Bottom up synthesis of multifunctional nanoporous graphene (1804.09670v1)

Abstract: Nanosize pores can turn semimetallic graphene into a semiconductor and from being impermeable into the most efficient molecular sieve membrane. However, scaling the pores down to the nanometer, while fulfilling the tight structural constraints imposed by applications, represents an enormous challenge for present top-down strategies. Here we report a bottom-up method to synthesize nanoporous graphene comprising an ordered array of pores separated by ribbons, which can be tuned down to the one nanometer range. The size, density, morphology and chemical composition of the pores are defined with atomic precision by the design of the molecular precursors. Our measurements further reveal a highly anisotropic electronic structure, where orthogonal one-dimensional electronic bands with an energy gap of ~1 eV coexist with confined pore states, making the nanoporous graphene a highly versatile semiconductor for simultaneous sieving and electrical sensing of molecular species.

• The paper introduces a bottom-up synthesis method that achieves atomic precision for creating multifunctional nanoporous graphene with semiconducting and nanosieving properties.
• It employs a hierarchical three-step thermal process on Au(111) to form graphene nanomesh with nearly defect-free structures and high pore density.
• Transport measurements reveal a 1 eV bandgap and an on-off ratio of approximately 10^5, highlighting its potential for FET and sensing applications.

Synthesis of Multifunctional Nanoporous Graphene: Semiconductor and Molecular Sieve Integration

The paper entitled "Bottom up synthesis of multifunctional nanoporous graphene" introduces a novel methodology for synthesizing nanoporous graphene (NPG) with precise control over pore size, density, and chemical composition. Utilizing a bottom-up approach, the authors present an overview process that yields NPG with both semiconducting and nanosieving functionalities, potentially advancing its application in field-effect transistors (FETs) and nanoscale molecular sieves.

Methodology and Findings

The synthesis of NPG described in this paper is accomplished through a hierarchical, on-surface chemical approach, encompassing three thermal reaction steps—debromination, cyclodehydrogenation, and dehydrogenative cross-coupling. The steps are explicitly tuned to yield nanoporous structures from the molecular precursor, DP-DBBA (10,10’-dibromo-9,9’-bianthracene derivative). The process was executed on an Au(111) surface, leveraging the distinct thermal activation onsets for each step to achieve atomic precision and high defect selectivity.

• Step-by-Step Synthesis:
  • T1 (200°C): Initiation with surface-assisted ULLMann coupling forms polymeric chains from debrominated aryl radicals.
  • T2 (400°C): Cyclodehydrogenation transforms these chains into graphene nanoribbons (GNRs) exhibiting a periodic width modulation and maintaining parallel alignment.
  • T3 (450°C): Dehydrogenative cross-coupling interlinks GNRs, creating a nanomesh with precise pore formation and long-range order.

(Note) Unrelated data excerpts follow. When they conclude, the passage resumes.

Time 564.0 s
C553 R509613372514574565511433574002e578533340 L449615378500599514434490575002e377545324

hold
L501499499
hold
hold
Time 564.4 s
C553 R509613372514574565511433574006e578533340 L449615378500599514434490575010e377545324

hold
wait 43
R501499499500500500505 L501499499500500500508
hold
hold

The authors achieved a coupling yield approaching 100%, forming extensive NPG sheets of up to 70 x 50 nm with ultra-high pore density and minimal defects (~2% concentration).

Electronic and Transport Properties

The electronic structure of the developed NPG is characterized by an anisotropic band structure featuring orthogonal one-dimensional bands and a bandgap of approximately 1 eV. Density functional theory (DFT) and scanning tunneling spectroscopy (STS) analyses confirmed the presence of longitudinal bands, transversal bands, and distinct pore bands.

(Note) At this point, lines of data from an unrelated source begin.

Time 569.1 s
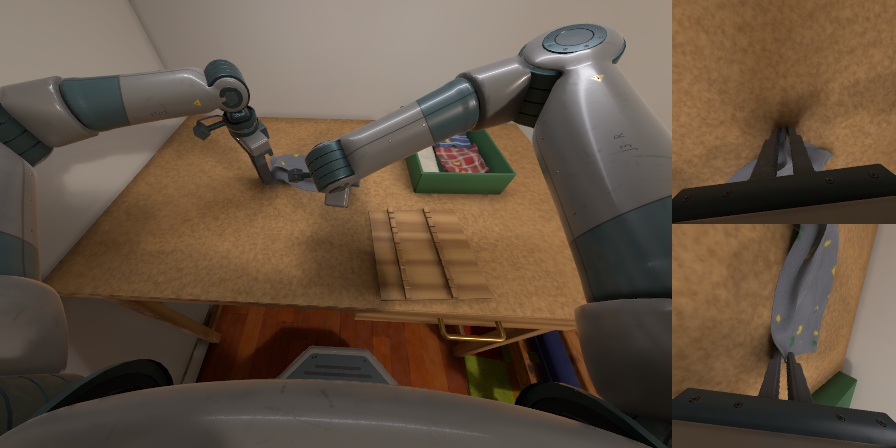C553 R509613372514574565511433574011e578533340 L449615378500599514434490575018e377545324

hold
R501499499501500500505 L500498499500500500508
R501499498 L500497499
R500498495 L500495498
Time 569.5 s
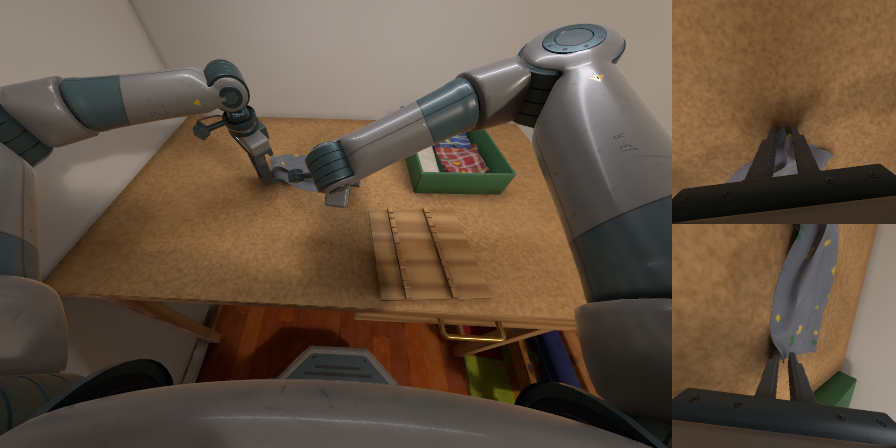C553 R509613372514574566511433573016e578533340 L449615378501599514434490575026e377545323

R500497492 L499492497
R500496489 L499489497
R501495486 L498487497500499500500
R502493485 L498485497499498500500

• L and T Bands: The GNRs' bandgap of 1.0 eV, slightly lower than the GW approximation, is conserved in NPG, demonstrating the preservation of semiconducting properties through the hierarchical design.
• Pore Bands: The bonding band formation within pore states provides further modulation capabilities for electronic properties.

Transport measurements utilizing FET configurations yielded encouraging results, demonstrating a significant on-off ratio of ~10^5 and exemplifying the potential of NPG in semiconductor devices. Additionally, the observed Schottky barrier suggests opportunities for optimizing electronic contacts to further enhance device performance.

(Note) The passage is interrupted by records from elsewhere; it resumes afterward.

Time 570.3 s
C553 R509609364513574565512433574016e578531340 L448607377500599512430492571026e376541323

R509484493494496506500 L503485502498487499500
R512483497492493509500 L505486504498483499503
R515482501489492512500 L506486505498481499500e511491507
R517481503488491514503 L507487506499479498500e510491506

Implications and Future Prospects

The successful integration of semiconducting and sieving functionalities in NPG opens promising avenues for next-generation graphene-based electronic devices. The ability to precisely control pore properties and band structures suggests vast possibilities in FET sensors, gate-controlled molecular filters, and responsive electronic tracking systems. The presence of pore-localized states presents opportunities for molecular interaction studies, crucial for chemical and biological sensing applications.

Looking forward, further exploration into substrate interactions, scaling synthesis techniques, and refining device fabrication processes could significantly expand the applicability of NPG. Additionally, leveraging its unique band anisotropy may yield exciting advancements in optoelectronics and sensing technologies. The methodology presented could stimulate substantial developments in nanomaterial synthesis and application across diverse technological landscapes.